Most of their countries – including the world’s largest greenhouse gas emitters, some of the poorest countries and vulnerable small island states – have submitted offers of climate action through their Intended Nationally Determined Contributions (INDCs).
While these are a hugely significant step in the right direction, they are not enough.
An agreement must help countries must go beyond what’s currently on the table
We’ve already emitted more than two thirds of the emissions that the atmosphere can absorb before temperatures rise by more than 2 degrees Celsius, the target agreed during previous climate talks. The best available estimates suggest that even if current INDCs are fully implemented, we would still be heading to a 2.7 degree increase in temperature.
Negotiations in Paris must therefore support and incentivise ever greater action at all levels – government, business, and civil society – and result in arrangements that support countries to not just achieve, but exceed the goals set in their INDCs. An agreement in Paris can make a difference by mobilising investment to realise and accelerate action, and establishing a clear process to review and increase efforts to mitigate and adapt to climate change.
Mobilising finance to accelerate action can be a part of the solution
Developed countries will need to meet their commitments to finance adaptation and mitigation in developing countries. Many donors have committed to significant increases in public climate finance: several European countries have offered to double their public climate finance contributions by 2020.

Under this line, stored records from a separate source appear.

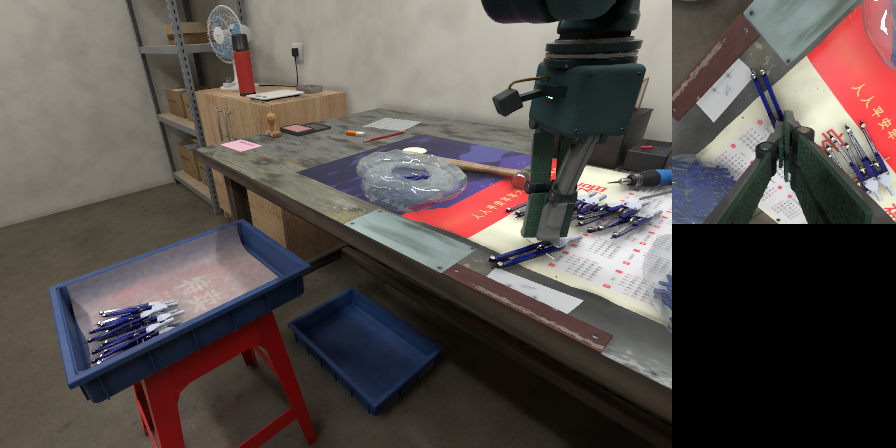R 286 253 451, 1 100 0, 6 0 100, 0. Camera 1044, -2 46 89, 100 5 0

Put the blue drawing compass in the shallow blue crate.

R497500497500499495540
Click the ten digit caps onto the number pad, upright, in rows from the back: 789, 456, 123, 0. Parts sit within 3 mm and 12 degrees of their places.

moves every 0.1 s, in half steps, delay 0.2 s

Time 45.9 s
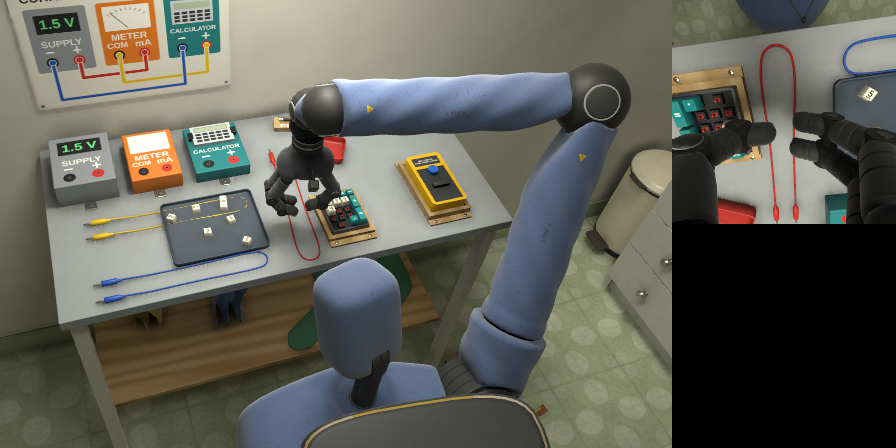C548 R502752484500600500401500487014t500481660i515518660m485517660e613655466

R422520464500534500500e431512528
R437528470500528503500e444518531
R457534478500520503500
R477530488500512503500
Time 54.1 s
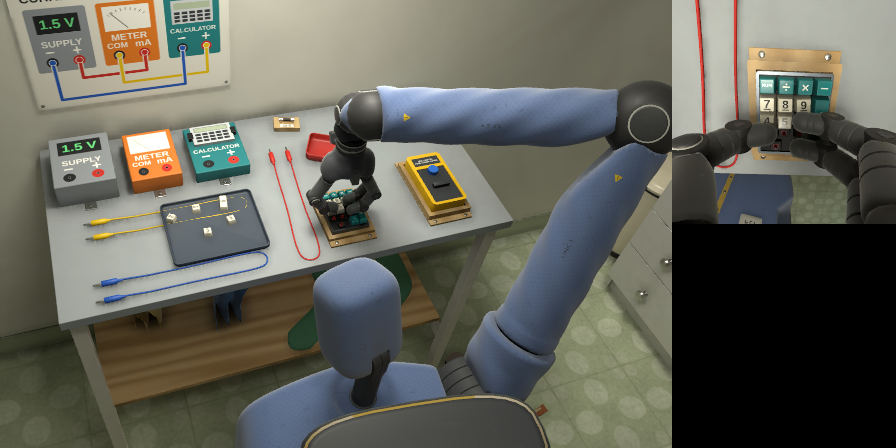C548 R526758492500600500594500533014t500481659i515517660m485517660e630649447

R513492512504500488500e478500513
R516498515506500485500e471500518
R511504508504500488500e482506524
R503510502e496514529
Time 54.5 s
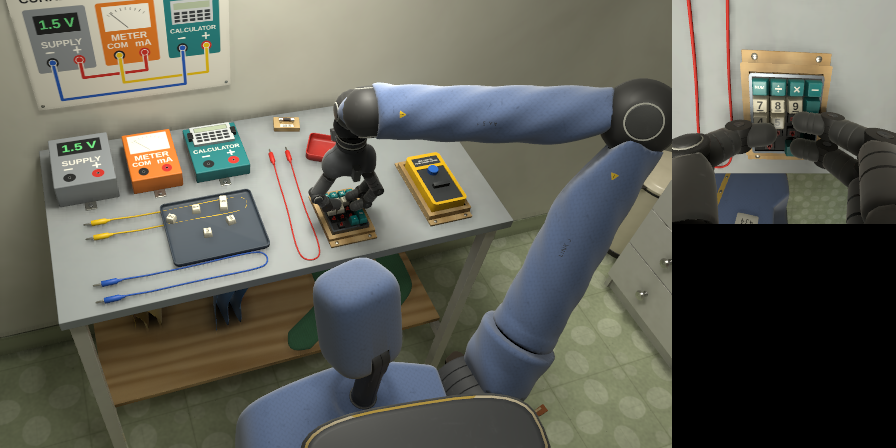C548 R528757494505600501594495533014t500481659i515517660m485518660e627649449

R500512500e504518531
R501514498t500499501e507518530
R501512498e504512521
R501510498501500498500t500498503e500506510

But developing countries will seek greater clarity over how finance will be scaled up over time. Increasing adaptation finance to help the poorest and most vulnerable countries will be essential.
Ideally, developed countries would commit to increase the concessional finance that will be available to address risks that impede investment in climate change.
More flexible low cost finance and better ways of spending it will catalyse action at all levels, particularly by the private sector, which could accelerate the transition to climate-compatible development.
Paris should signal support for the greening of all investment and financial flows
The business case for climate action is clear: over the last five years the costs of clean energy have plummeted.
Yet governments around the world – developed and developing alike – continue to offer billions of dollars of subsidies for the production of fossil fuels that cause climate change. There’s an urgent need to phase these out, and instead increase investment in research, development and innovation to make climate action even more viable faster.
Taking steps to mobilise finance for INDCs to support ambitious implementation, would help all countries meet and exceed their proposed goals.
We need a process to ratchet up action
An international framework for action must prompt countries to offer new commitments of action, through which they do more to reduce emissions and strengthen resilience to climate change. Without clarity on this process, it will be hard to consider the agreement a success.
Parties will need to agree on a set of rules and systems for tracking and ramping up progress in implementing national contributions. Many have called for a requirement to review INDCs every five years and ratchet up action.
No international agreement can be expected to address all relevant aspects or approaches to a problem as urgent and encompassing as climate change. But the players gathered in Paris have a historic opportunity to set the world on a safer trajectory that delivers better outcomes for people and the planet. Now they must mobilise the investment to ensure that this happens.